— Но, государь, царица Евдокия Федоровна ни в каких стрелецких делах не замешана, с царевнами сестрами николи не встречалася.
— Обрыдла она мне, князь-кесарь. Так обрыдла, что во дворец войти не могу. Чему дивишься? Государь Иван Васильевич каждую неугодную жену в монастырь отправлял, а я и одной не вправе? Постричь Евдокию, и весь сказ. И вот что я тебе еще скажу, в пытошном застенке монастырский конюх Кузмин так и сказал: мол, государь немцев любит, а царевич их не любит. Откуда это такие слова у мальца? Не от матери ли случайно?
— Как дела-то у нас, князь-кесарь, подвигаются? Ты расследование ведешь, тебе и знать. Да и за Софьей ты присматривать должен. Только я тебя облегчу маленько. Софью постричь надо, чтоб никто ее более на царство не возжелал. Больно по сердцу она многим приходится. С черничкой-то проще будет.
— Из Москвы царевну сослать хочешь, государь?
— Шутишь, князь-кесарь? Такую смутьянку да бунтовщицу все время под рукой держать надобно, на самом что ни на есть видном месте. Пусть в Новодевичьем монастыре живет. Настоятельница там крепкая, измены не допустит. С сестрами разрешить ей видеться раз в год, на Пасху, и непременно на паперти, чтоб обзор был.
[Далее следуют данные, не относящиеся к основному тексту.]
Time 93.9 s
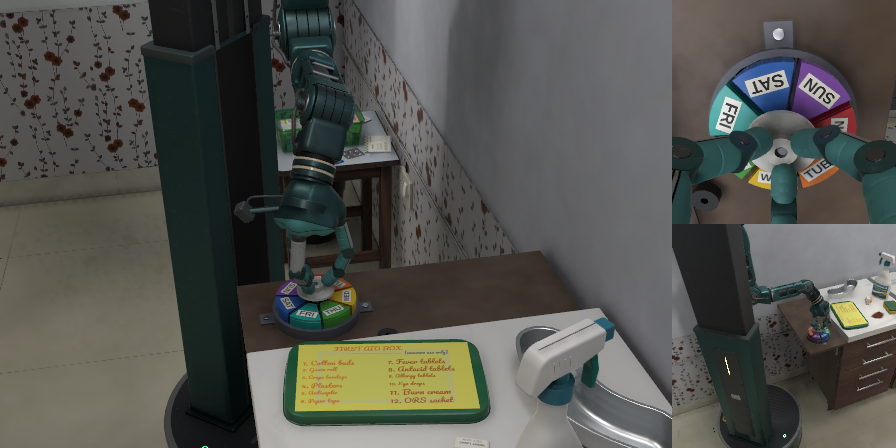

И в палаты подальше от ворот переселить. Там на правой руке от Святых ворот караульня есть.
— Плоха больно, государь. Уж так плоха да сыра.
— Вот и ладно. Государыне-правительнице в самый раз придется грехи замаливать. Да еще с преосвященным поговорю, чтобы епитимью[141] на нее построже наложить, гордость ее неуемную подавить.
— Воля твоя, государь.
— Думаешь, все, князь-кесарь? Не тут-то было. А про Марфу Алексеевну забыл? Она всей смуте причина.
— Да не называл ее никто путный на допросах, Петр Алексеевич. На самом деле никто не называл.
— Жалко стало красавицу нашу, Федор Юрьевич? Бывалоча, не раз заглядывался? Стара она стала, чтобы ею любоваться, а вреда от нее не меньше, чем от Софьи Алексеевны. Это она в Софье властолюбие поджигала. Она на меня всю жизнь волком глядела, матушке простить не могла кончины братца Федора Алексеевича. Горазда, строптивица, правды доискивается. Вот потому-то и ее постричь.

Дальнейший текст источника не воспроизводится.